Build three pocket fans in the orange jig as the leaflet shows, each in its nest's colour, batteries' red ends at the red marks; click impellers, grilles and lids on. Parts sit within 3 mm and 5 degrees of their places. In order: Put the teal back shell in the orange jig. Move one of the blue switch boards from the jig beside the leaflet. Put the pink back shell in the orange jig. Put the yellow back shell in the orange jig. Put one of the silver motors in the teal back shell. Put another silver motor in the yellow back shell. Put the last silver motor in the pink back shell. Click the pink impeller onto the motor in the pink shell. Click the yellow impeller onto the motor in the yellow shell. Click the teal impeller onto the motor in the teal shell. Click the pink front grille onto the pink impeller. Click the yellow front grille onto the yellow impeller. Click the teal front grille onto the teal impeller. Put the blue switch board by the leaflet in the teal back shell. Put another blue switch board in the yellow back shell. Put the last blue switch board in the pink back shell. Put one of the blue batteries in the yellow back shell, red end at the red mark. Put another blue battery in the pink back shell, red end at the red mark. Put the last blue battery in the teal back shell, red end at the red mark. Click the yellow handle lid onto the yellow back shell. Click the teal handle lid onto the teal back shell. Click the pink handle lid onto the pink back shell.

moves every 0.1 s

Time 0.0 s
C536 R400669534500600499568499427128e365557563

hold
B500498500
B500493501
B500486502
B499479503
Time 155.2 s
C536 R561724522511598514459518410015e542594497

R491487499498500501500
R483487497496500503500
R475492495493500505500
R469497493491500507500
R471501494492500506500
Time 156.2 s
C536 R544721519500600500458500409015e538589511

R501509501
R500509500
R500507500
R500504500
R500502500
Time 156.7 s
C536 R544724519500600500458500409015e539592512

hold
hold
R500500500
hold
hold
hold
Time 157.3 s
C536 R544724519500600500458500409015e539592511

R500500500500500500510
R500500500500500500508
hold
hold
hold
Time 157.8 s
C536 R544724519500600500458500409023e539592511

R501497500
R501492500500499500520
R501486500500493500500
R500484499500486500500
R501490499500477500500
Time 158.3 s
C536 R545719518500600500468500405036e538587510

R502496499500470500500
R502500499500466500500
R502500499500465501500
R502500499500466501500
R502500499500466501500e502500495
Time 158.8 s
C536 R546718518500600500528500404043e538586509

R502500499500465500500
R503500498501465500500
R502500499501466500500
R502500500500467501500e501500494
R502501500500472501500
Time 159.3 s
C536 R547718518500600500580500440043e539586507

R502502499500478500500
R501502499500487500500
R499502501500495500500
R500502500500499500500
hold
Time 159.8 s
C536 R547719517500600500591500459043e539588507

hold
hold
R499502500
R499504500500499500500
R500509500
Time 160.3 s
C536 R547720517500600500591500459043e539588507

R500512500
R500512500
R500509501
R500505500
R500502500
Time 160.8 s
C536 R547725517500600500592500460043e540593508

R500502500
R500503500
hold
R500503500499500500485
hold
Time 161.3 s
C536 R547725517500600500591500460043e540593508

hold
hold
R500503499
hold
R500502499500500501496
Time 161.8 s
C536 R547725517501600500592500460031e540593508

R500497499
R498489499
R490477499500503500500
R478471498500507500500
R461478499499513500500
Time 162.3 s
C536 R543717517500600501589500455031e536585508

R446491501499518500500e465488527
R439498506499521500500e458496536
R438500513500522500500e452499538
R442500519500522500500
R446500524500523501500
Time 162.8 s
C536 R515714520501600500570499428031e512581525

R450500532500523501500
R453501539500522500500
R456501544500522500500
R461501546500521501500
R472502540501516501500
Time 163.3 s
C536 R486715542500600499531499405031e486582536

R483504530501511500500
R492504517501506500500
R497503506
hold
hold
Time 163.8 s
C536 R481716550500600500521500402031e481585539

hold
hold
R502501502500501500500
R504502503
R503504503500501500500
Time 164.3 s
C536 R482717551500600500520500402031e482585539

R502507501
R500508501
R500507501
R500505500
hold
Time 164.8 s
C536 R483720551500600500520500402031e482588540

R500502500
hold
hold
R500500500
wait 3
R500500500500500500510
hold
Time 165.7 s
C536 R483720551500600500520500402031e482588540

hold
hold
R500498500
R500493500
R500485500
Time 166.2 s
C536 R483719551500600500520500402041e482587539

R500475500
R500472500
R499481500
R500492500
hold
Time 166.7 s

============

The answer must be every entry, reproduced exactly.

Build three pocket fans in the orange jig as the leaflet shows, each in its nest's colour, batteries' red ends at the red marks; click impellers, grilles and lids on. Parts sit within 3 mm and 5 degrees of their places. In order: Put the teal back shell in the orange jig. Move one of the blue switch boards from the jig beside the leaflet. Put the pink back shell in the orange jig. Put the yellow back shell in the orange jig. Put one of the silver motors in the teal back shell. Put another silver motor in the yellow back shell. Put the last silver motor in the pink back shell. Click the pink impeller onto the motor in the pink shell. Click the yellow impeller onto the motor in the yellow shell. Click the teal impeller onto the motor in the teal shell. Click the pink front grille onto the pink impeller. Click the yellow front grille onto the yellow impeller. Click the teal front grille onto the teal impeller. Put the blue switch board by the leaflet in the teal back shell. Put another blue switch board in the yellow back shell. Put the last blue switch board in the pink back shell. Put one of the blue batteries in the yellow back shell, red end at the red mark. Put another blue battery in the pink back shell, red end at the red mark. Put the last blue battery in the teal back shell, red end at the red mark. Click the yellow handle lid onto the yellow back shell. Click the teal handle lid onto the teal back shell. Click the pink handle lid onto the pink back shell.

moves every 0.1 s

Time 0.0 s
C536 R400669534500600499568499427128e365557563

hold
B500498500
B500493501
B500486502
B499479503
Time 155.2 s
C536 R561724522511598514459518410015e542594497

R491487499498500501500
R483487497496500503500
R475492495493500505500
R469497493491500507500
R471501494492500506500
Time 156.2 s
C536 R544721519500600500458500409015e538589511

R501509501
R500509500
R500507500
R500504500
R500502500
Time 156.7 s
C536 R544724519500600500458500409015e539592512

hold
hold
R500500500
hold
hold
hold
Time 157.3 s
C536 R544724519500600500458500409015e539592511

R500500500500500500510
R500500500500500500508
hold
hold
hold
Time 157.8 s
C536 R544724519500600500458500409023e539592511

R501497500
R501492500500499500520
R501486500500493500500
R500484499500486500500
R501490499500477500500
Time 158.3 s
C536 R545719518500600500468500405036e538587510

R502496499500470500500
R502500499500466500500
R502500499500465501500
R502500499500466501500
R502500499500466501500e502500495
Time 158.8 s
C536 R546718518500600500528500404043e538586509

R502500499500465500500
R503500498501465500500
R502500499501466500500
R502500500500467501500e501500494
R502501500500472501500
Time 159.3 s
C536 R547718518500600500580500440043e539586507

R502502499500478500500
R501502499500487500500
R499502501500495500500
R500502500500499500500
hold
Time 159.8 s
C536 R547719517500600500591500459043e539588507

hold
hold
R499502500
R499504500500499500500
R500509500
Time 160.3 s
C536 R547720517500600500591500459043e539588507

R500512500
R500512500
R500509501
R500505500
R500502500
Time 160.8 s
C536 R547725517500600500592500460043e540593508

R500502500
R500503500
hold
R500503500499500500485
hold
Time 161.3 s
C536 R547725517500600500591500460043e540593508

hold
hold
R500503499
hold
R500502499500500501496
Time 161.8 s
C536 R547725517501600500592500460031e540593508

R500497499
R498489499
R490477499500503500500
R478471498500507500500
R461478499499513500500
Time 162.3 s
C536 R543717517500600501589500455031e536585508

R446491501499518500500e465488527
R439498506499521500500e458496536
R438500513500522500500e452499538
R442500519500522500500
R446500524500523501500
Time 162.8 s
C536 R515714520501600500570499428031e512581525

R450500532500523501500
R453501539500522500500
R456501544500522500500
R461501546500521501500
R472502540501516501500
Time 163.3 s
C536 R486715542500600499531499405031e486582536

R483504530501511500500
R492504517501506500500
R497503506
hold
hold
Time 163.8 s
C536 R481716550500600500521500402031e481585539

hold
hold
R502501502500501500500
R504502503
R503504503500501500500
Time 164.3 s
C536 R482717551500600500520500402031e482585539

R502507501
R500508501
R500507501
R500505500
hold
Time 164.8 s
C536 R483720551500600500520500402031e482588540

R500502500
hold
hold
R500500500
wait 3
R500500500500500500510
hold
Time 165.7 s
C536 R483720551500600500520500402031e482588540

hold
hold
R500498500
R500493500
R500485500
Time 166.2 s
C536 R483719551500600500520500402041e482587539

R500475500
R500472500
R499481500
R500492500
hold
Time 166.7 s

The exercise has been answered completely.